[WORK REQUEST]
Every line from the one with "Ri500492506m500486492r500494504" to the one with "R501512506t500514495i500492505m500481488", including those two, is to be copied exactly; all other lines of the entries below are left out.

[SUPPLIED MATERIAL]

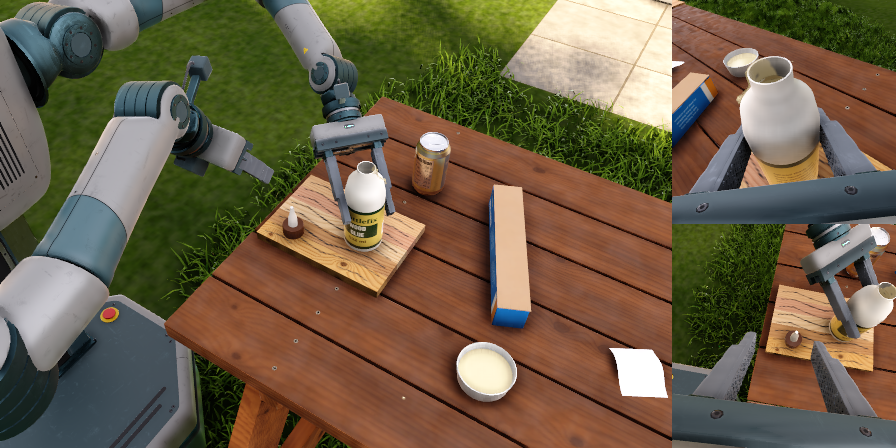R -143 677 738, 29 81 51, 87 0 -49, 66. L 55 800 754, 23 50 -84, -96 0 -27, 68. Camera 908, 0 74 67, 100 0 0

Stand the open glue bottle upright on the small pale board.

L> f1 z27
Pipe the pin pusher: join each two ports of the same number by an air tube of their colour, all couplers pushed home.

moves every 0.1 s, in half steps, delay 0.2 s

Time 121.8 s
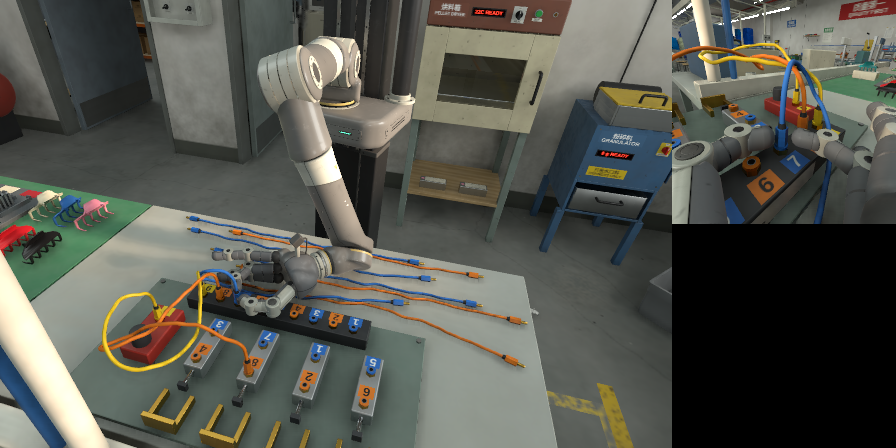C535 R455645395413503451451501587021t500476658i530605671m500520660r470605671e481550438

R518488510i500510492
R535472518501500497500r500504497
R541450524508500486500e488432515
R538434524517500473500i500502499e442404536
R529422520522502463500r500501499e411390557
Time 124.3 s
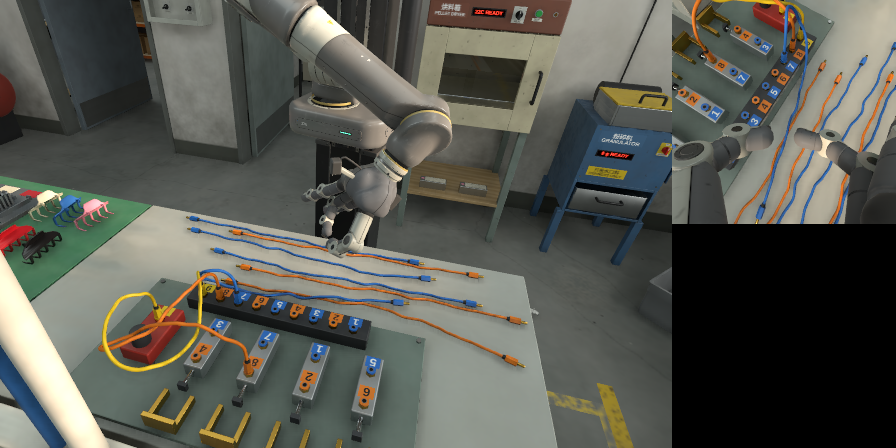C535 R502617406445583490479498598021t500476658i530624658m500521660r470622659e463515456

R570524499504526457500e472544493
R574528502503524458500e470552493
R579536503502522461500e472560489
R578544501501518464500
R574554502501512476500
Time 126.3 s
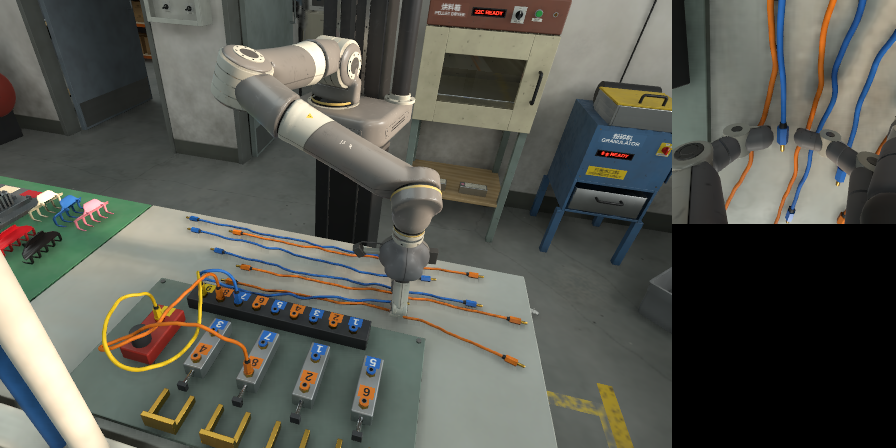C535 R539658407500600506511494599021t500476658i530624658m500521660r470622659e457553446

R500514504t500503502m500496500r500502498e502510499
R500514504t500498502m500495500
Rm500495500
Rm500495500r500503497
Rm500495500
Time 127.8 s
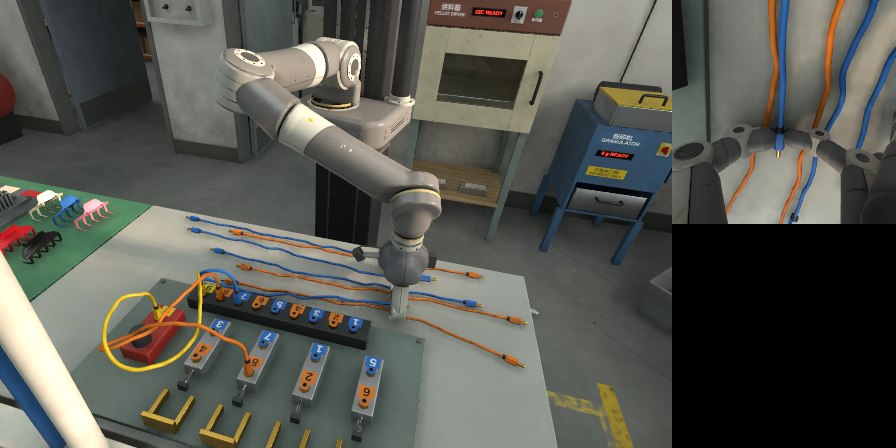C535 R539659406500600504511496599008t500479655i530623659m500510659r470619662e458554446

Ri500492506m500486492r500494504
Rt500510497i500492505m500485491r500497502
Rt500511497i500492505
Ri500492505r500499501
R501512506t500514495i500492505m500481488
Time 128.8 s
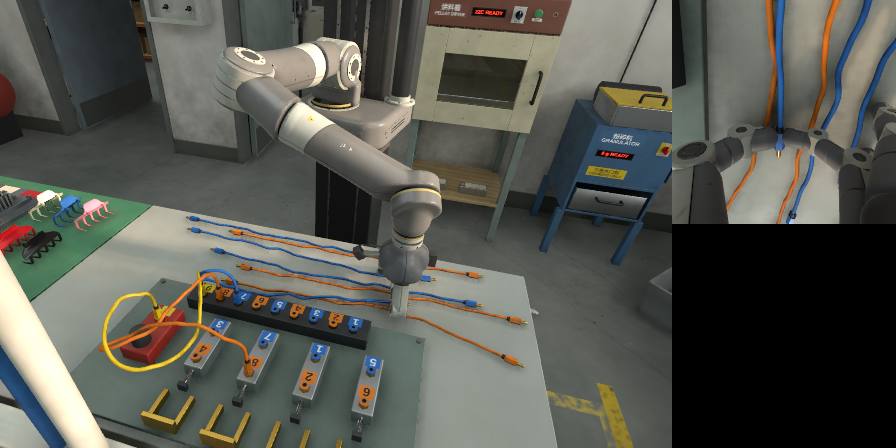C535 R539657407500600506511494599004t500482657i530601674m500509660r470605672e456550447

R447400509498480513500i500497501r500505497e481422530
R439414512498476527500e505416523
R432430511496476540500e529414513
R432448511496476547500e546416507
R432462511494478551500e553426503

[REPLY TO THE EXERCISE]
Ri500492506m500486492r500494504
Rt500510497i500492505m500485491r500497502
Rt500511497i500492505
Ri500492505r500499501
R501512506t500514495i500492505m500481488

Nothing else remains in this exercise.